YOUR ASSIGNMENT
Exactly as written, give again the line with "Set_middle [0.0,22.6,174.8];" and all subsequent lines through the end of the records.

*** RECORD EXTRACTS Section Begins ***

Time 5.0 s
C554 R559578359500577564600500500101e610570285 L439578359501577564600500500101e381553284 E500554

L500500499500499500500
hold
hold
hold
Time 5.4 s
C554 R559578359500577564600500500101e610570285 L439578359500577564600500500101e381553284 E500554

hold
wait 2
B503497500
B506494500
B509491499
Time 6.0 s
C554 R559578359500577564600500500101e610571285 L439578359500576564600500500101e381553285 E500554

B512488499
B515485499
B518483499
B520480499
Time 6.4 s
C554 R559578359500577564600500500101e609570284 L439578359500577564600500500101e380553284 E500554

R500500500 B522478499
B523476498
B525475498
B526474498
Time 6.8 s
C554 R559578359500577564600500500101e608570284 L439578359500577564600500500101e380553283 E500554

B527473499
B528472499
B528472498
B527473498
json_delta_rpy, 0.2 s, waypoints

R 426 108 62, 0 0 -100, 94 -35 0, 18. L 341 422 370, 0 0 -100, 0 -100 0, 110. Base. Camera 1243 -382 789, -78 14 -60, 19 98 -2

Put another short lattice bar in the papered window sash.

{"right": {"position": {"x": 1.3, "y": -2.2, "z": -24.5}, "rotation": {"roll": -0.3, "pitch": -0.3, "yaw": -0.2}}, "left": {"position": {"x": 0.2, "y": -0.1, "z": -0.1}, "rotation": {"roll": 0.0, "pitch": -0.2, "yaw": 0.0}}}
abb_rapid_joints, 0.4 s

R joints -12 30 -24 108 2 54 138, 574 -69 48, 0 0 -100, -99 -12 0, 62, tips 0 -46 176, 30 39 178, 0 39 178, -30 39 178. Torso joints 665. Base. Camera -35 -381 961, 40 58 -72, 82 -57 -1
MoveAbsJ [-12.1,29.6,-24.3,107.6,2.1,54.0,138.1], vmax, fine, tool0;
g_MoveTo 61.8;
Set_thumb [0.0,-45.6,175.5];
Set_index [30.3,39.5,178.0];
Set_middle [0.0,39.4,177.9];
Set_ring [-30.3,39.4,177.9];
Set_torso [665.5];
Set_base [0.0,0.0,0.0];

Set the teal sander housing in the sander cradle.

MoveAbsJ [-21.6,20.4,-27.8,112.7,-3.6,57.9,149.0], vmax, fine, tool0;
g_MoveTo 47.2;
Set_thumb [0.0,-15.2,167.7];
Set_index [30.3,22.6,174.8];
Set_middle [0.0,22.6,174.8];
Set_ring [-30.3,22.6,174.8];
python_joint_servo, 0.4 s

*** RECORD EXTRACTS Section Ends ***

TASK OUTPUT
Set_middle [0.0,22.6,174.8];
Set_ring [-30.3,22.6,174.8];
python_joint_servo, 0.4 s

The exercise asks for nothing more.